𝐋𝐨 𝐬𝐚𝐩𝐞𝐯𝐢 𝐜𝐡𝐞?
Alcune sere fa ho avuto la fortuna di assistere a un intervento di Angelo Floramo, in occasione della presentazione della nuova edizione de “Il Fiume che canta“. Il fil rouge dei suoi interventi dimostra la sua enorme passione per il territorio, per il nostro Fiume e per la lingua friulana.

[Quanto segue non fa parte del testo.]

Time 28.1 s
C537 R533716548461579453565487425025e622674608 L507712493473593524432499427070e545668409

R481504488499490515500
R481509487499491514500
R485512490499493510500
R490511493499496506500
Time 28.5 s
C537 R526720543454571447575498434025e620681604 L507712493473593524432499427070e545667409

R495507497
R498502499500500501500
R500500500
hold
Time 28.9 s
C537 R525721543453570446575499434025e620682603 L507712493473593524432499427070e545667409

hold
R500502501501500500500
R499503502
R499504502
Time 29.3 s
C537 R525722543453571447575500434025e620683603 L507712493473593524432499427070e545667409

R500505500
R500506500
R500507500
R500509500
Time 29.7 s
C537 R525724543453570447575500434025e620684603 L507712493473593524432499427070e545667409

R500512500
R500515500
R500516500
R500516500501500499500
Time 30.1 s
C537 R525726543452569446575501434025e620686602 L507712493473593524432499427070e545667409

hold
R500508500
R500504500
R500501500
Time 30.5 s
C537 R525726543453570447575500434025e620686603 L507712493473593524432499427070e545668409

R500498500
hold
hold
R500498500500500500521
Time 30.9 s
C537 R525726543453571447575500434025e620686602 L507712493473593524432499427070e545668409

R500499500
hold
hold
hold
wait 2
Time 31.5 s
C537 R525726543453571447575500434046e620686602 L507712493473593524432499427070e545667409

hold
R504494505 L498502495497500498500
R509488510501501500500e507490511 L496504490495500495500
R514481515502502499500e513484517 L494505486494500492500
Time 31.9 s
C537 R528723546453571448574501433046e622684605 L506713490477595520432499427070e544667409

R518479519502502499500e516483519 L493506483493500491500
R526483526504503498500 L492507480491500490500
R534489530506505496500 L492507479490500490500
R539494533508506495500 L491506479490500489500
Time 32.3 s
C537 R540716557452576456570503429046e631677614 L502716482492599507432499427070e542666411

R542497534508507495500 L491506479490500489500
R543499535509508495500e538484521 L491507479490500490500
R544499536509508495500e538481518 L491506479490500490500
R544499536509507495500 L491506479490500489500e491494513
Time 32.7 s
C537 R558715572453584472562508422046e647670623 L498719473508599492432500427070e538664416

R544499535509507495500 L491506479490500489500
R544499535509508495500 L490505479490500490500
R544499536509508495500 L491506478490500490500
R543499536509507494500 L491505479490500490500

Sorvolo sulla nonna bavarese (avendo io un mamma elvetica, ne so qualcosa) ma ho preso mentalmente nota di alcuni spunti divertentissimi del monologo del professore.
Spulcia spulcia il web, ho trovato materiale per una serie sostanziosa di spiegoni sulle figure mitologiche della tradizione popolare del Friuli.
Eccone una: la 𝙇𝙚𝙩𝙤𝙖𝙣𝙚. Era una 𝘼𝙜𝙖𝙣𝙖, cioè appartenente alla schiera di figure femminili abitanti dei corsi d’acqua o grotte carsiche, dove la presenza di gocciolìo e ruscellamento è costante. Sono personaggi ambigui, sfuggenti, molto eteree e dal carattere bizzoso. Possono dimostrarsi riconoscenti con le persone che le aiutano, ma anche molto scontrose con chi dà loro fastidio. In alcuni racconti si accaniscono con la prole degli abitanti dei borghi limitrofi, facendo loro dispetti o inducendoli a comportamenti pericolosi, se non fatali.
Partiamo dal principio, che si perde nella notte dei tempi: era usanza riservare particolari cure alle donne che avevano appena dato alla luce un bimbo.
Per quaranta giorni non potevano toccare l’acqua, se non per berla. Niente bagno, niente bucato, niente pulizie (ci pensava la neo-nonna). E durante lo stesso periodo l’alimentazione che veniva riservata alle puerpere era particolarmente ricca e sostanziosa. Il che, tutto sommato, pare anche una buona pratica: riposo e recupero delle forze.
Allo scadere del 40esimo giorno, neo-mamma e neo-nonna si recavano in chiesa per la benedizione e potevano così riprendere ognuna le proprie attività quotidiane.
Ma, nel malaugurato caso che la madre fosse morta di parto, era impossibile impartirle la benedizione. Finiva quindi, suo malgrado, in una specie di limbo pagano, da cui poteva tornare sotto forma di Agana, nello specifico di Letoane. Questa creatura veniva vista, tutta vestita di bianco, a lavare ogni notte le lenzuola macchiate del proprio sangue.
E mentre non era impegnata a cancellare i segni del suo trapasso ingiusto, si nascondeva sotto al pelo dell’acqua. La sua chioma fluente richiamava i bambini che giocavano sulle sponde del fiume, il colore candido delle vesti li abbagliava, le forme sinuose delle onde li incuriosivano.
La Letoane non aspettava che il momento propizio per afferrare il piedino di un bimbo che si fosse spinto in acqua e trascinarlo sul fondo. Era la sua tremenda vendetta per un tragico destino subito.
Un’altra chiave di lettura ci racconta invece che fosse spinta dall’inarrestabile desiderio di ricongiungersi al proprio figlio, sperando ogni volta che quella che si stava avvicinando al corso d’acqua fosse la sua creatura, da cui era stata separata troppo presto.
Come conclude il prof. Floramo: “Pensate che queste erano le fiabe che le nostre nonne ci raccontavano. Ora capite perchè siamo persone adulte con grossi squilibri psichici”. To be continued.